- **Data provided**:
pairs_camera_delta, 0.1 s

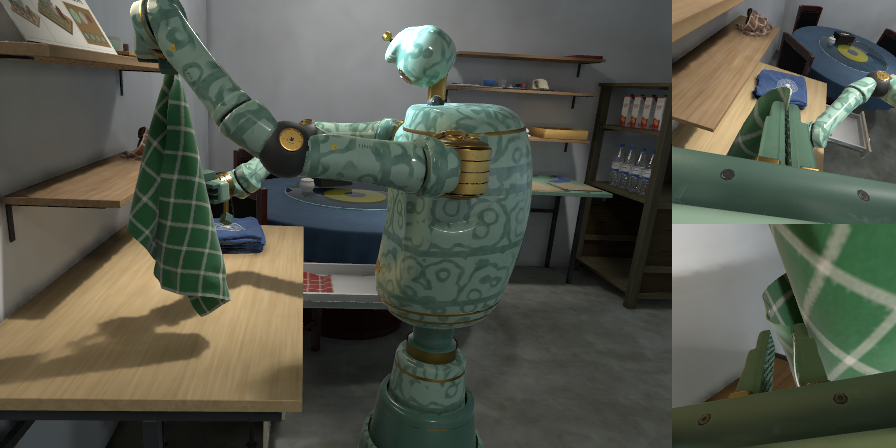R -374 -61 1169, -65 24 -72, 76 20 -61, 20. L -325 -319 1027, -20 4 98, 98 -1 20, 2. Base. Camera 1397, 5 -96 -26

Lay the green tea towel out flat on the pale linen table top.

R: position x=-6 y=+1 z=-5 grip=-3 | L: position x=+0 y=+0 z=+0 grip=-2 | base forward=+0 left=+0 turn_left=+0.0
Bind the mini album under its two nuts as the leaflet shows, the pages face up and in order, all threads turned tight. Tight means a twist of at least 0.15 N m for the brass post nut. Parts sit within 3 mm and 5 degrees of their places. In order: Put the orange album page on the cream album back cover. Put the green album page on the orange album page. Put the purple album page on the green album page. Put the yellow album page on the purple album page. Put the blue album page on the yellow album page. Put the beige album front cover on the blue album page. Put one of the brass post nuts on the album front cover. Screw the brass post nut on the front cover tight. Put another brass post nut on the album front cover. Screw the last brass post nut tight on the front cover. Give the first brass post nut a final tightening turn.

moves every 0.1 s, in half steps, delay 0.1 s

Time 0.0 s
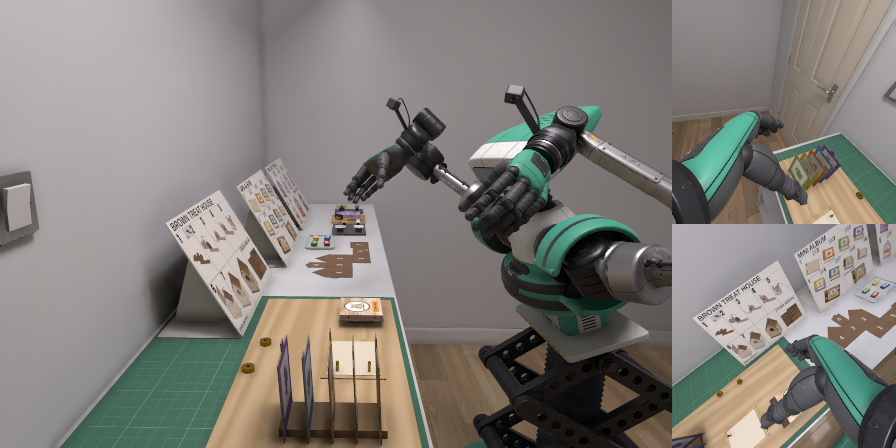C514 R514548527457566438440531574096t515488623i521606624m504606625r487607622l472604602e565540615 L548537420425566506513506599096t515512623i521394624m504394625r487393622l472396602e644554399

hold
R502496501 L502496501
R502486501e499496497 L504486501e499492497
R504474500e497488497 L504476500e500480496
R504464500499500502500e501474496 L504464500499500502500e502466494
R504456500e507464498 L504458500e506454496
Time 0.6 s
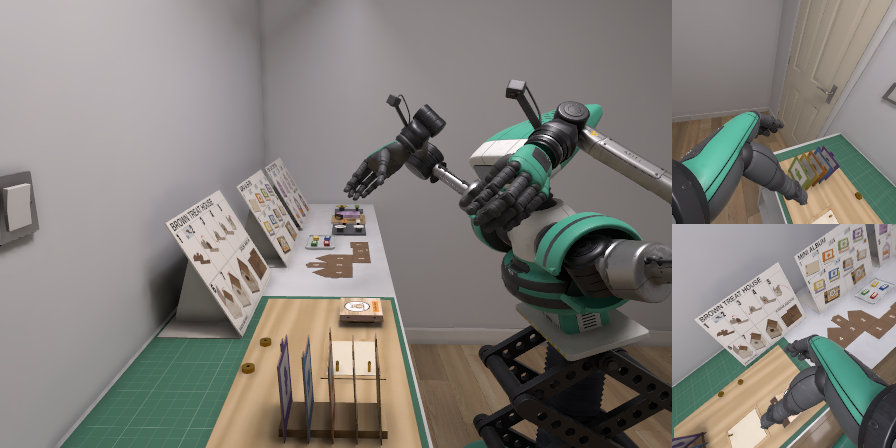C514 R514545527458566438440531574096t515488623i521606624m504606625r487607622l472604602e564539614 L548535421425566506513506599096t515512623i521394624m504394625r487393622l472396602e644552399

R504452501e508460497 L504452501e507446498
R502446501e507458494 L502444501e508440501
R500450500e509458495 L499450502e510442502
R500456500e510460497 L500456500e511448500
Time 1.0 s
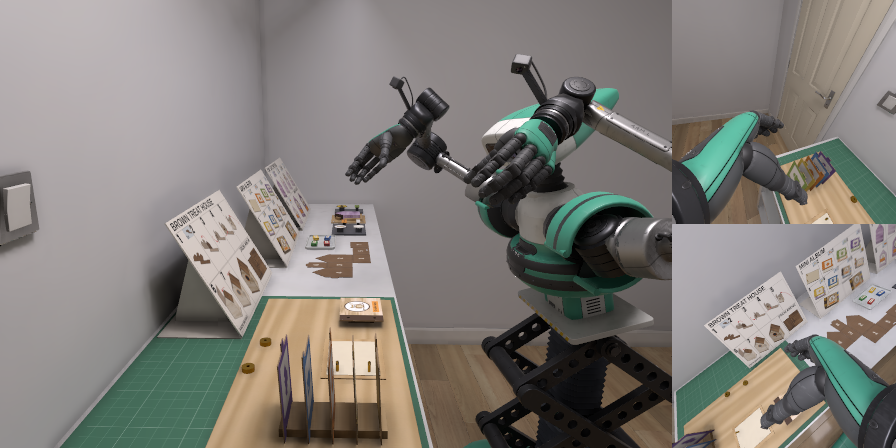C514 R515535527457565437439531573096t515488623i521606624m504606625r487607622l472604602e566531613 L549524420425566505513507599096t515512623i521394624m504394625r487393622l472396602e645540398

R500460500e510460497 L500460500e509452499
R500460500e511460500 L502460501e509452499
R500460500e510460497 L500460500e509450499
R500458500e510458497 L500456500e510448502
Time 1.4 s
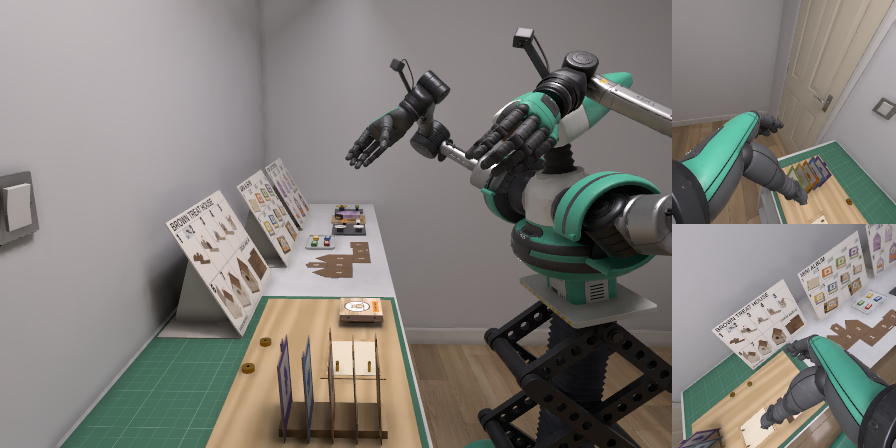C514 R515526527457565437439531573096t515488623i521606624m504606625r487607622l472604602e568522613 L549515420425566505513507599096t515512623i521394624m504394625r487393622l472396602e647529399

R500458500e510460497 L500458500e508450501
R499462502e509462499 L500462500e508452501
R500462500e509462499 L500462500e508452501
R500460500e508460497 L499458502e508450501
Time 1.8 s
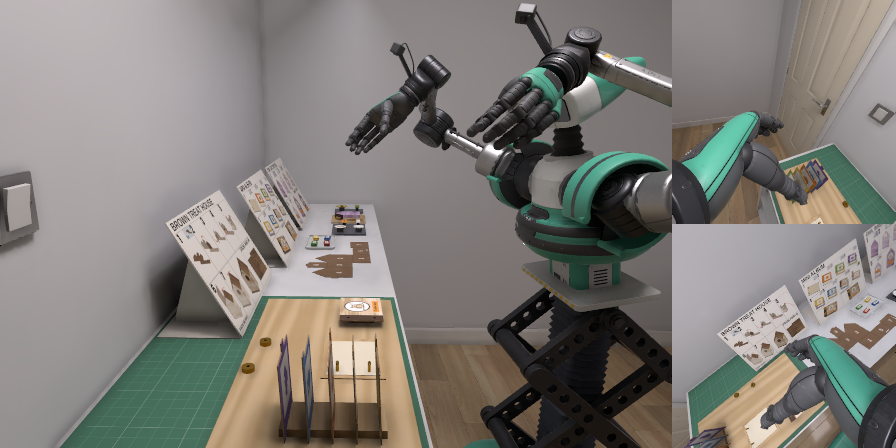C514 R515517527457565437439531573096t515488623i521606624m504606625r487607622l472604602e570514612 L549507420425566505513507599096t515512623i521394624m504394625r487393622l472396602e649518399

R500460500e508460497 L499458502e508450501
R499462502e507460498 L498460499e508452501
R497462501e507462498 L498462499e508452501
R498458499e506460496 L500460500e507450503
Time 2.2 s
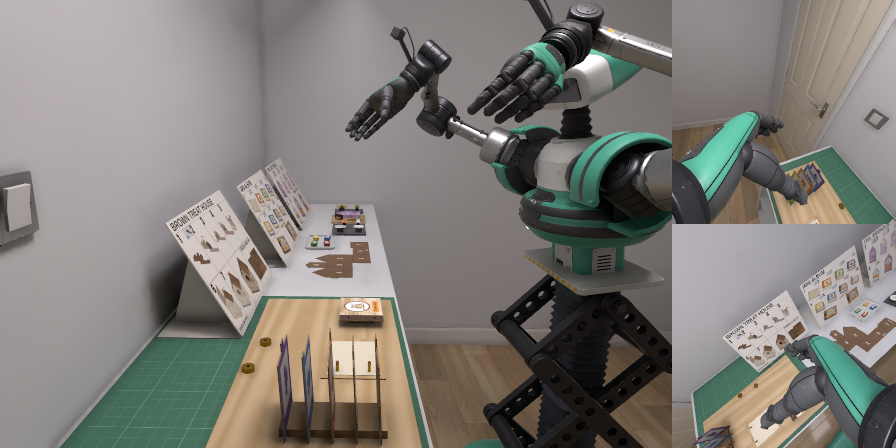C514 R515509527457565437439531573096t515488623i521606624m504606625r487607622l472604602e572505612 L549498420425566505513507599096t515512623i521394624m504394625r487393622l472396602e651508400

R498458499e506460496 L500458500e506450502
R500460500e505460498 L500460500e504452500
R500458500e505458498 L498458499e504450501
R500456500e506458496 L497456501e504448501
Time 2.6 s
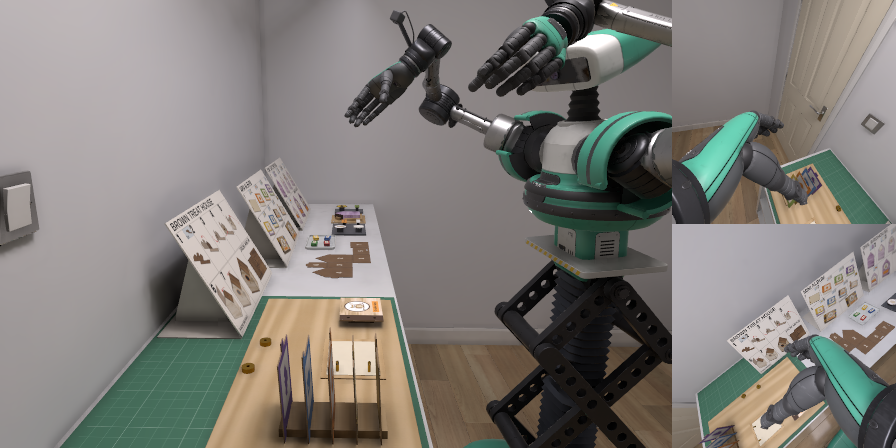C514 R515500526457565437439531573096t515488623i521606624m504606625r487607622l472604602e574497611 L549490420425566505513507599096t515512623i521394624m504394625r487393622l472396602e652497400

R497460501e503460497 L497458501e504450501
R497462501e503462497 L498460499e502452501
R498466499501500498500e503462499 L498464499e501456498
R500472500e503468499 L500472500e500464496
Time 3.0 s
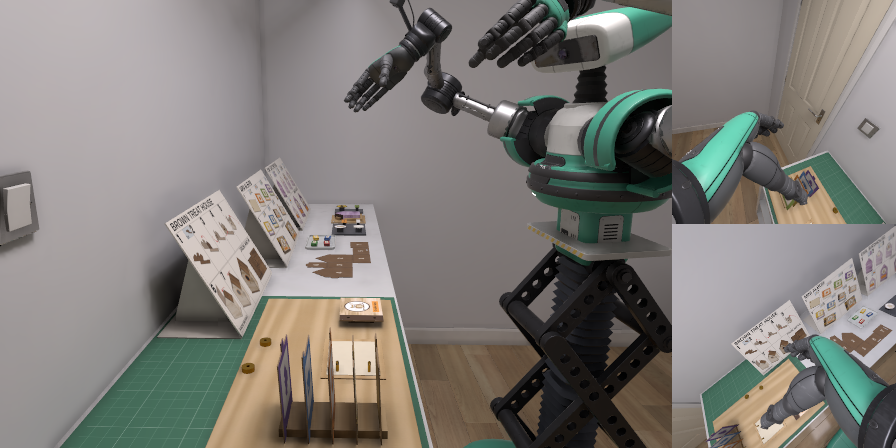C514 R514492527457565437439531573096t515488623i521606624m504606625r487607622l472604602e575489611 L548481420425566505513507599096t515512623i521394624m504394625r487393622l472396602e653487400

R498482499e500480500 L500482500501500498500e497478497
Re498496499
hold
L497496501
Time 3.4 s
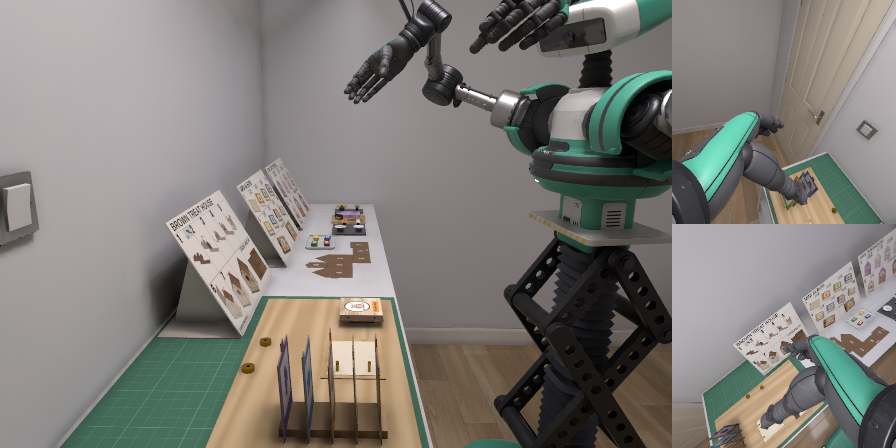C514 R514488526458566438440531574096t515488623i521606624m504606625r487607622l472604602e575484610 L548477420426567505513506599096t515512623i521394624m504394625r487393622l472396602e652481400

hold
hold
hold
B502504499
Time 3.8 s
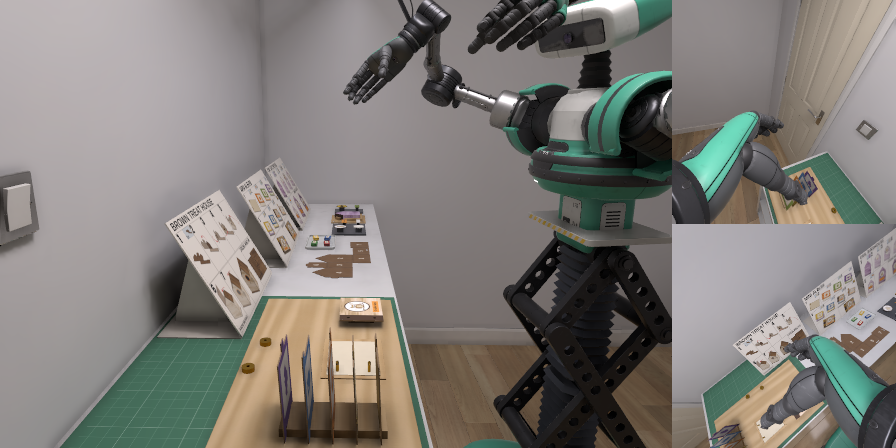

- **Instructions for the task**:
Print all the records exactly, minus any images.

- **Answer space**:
pairs_camera_delta, 0.1 s

R -374 -61 1169, -65 24 -72, 76 20 -61, 20. L -325 -319 1027, -20 4 98, 98 -1 20, 2. Base. Camera 1397, 5 -96 -26

Lay the green tea towel out flat on the pale linen table top.

R: position x=-6 y=+1 z=-5 grip=-3 | L: position x=+0 y=+0 z=+0 grip=-2 | base forward=+0 left=+0 turn_left=+0.0
Bind the mini album under its two nuts as the leaflet shows, the pages face up and in order, all threads turned tight. Tight means a twist of at least 0.15 N m for the brass post nut. Parts sit within 3 mm and 5 degrees of their places. In order: Put the orange album page on the cream album back cover. Put the green album page on the orange album page. Put the purple album page on the green album page. Put the yellow album page on the purple album page. Put the blue album page on the yellow album page. Put the beige album front cover on the blue album page. Put one of the brass post nuts on the album front cover. Screw the brass post nut on the front cover tight. Put another brass post nut on the album front cover. Screw the last brass post nut tight on the front cover. Give the first brass post nut a final tightening turn.

moves every 0.1 s, in half steps, delay 0.1 s

Time 0.0 s
C514 R514548527457566438440531574096t515488623i521606624m504606625r487607622l472604602e565540615 L548537420425566506513506599096t515512623i521394624m504394625r487393622l472396602e644554399

hold
R502496501 L502496501
R502486501e499496497 L504486501e499492497
R504474500e497488497 L504476500e500480496
R504464500499500502500e501474496 L504464500499500502500e502466494
R504456500e507464498 L504458500e506454496
Time 0.6 s
C514 R514545527458566438440531574096t515488623i521606624m504606625r487607622l472604602e564539614 L548535421425566506513506599096t515512623i521394624m504394625r487393622l472396602e644552399

R504452501e508460497 L504452501e507446498
R502446501e507458494 L502444501e508440501
R500450500e509458495 L499450502e510442502
R500456500e510460497 L500456500e511448500
Time 1.0 s
C514 R515535527457565437439531573096t515488623i521606624m504606625r487607622l472604602e566531613 L549524420425566505513507599096t515512623i521394624m504394625r487393622l472396602e645540398

R500460500e510460497 L500460500e509452499
R500460500e511460500 L502460501e509452499
R500460500e510460497 L500460500e509450499
R500458500e510458497 L500456500e510448502
Time 1.4 s
C514 R515526527457565437439531573096t515488623i521606624m504606625r487607622l472604602e568522613 L549515420425566505513507599096t515512623i521394624m504394625r487393622l472396602e647529399

R500458500e510460497 L500458500e508450501
R499462502e509462499 L500462500e508452501
R500462500e509462499 L500462500e508452501
R500460500e508460497 L499458502e508450501
Time 1.8 s
C514 R515517527457565437439531573096t515488623i521606624m504606625r487607622l472604602e570514612 L549507420425566505513507599096t515512623i521394624m504394625r487393622l472396602e649518399

R500460500e508460497 L499458502e508450501
R499462502e507460498 L498460499e508452501
R497462501e507462498 L498462499e508452501
R498458499e506460496 L500460500e507450503
Time 2.2 s
C514 R515509527457565437439531573096t515488623i521606624m504606625r487607622l472604602e572505612 L549498420425566505513507599096t515512623i521394624m504394625r487393622l472396602e651508400

R498458499e506460496 L500458500e506450502
R500460500e505460498 L500460500e504452500
R500458500e505458498 L498458499e504450501
R500456500e506458496 L497456501e504448501
Time 2.6 s
C514 R515500526457565437439531573096t515488623i521606624m504606625r487607622l472604602e574497611 L549490420425566505513507599096t515512623i521394624m504394625r487393622l472396602e652497400

R497460501e503460497 L497458501e504450501
R497462501e503462497 L498460499e502452501
R498466499501500498500e503462499 L498464499e501456498
R500472500e503468499 L500472500e500464496
Time 3.0 s
C514 R514492527457565437439531573096t515488623i521606624m504606625r487607622l472604602e575489611 L548481420425566505513507599096t515512623i521394624m504394625r487393622l472396602e653487400

R498482499e500480500 L500482500501500498500e497478497
Re498496499
hold
L497496501
Time 3.4 s
C514 R514488526458566438440531574096t515488623i521606624m504606625r487607622l472604602e575484610 L548477420426567505513506599096t515512623i521394624m504394625r487393622l472396602e652481400

hold
hold
hold
B502504499
Time 3.8 s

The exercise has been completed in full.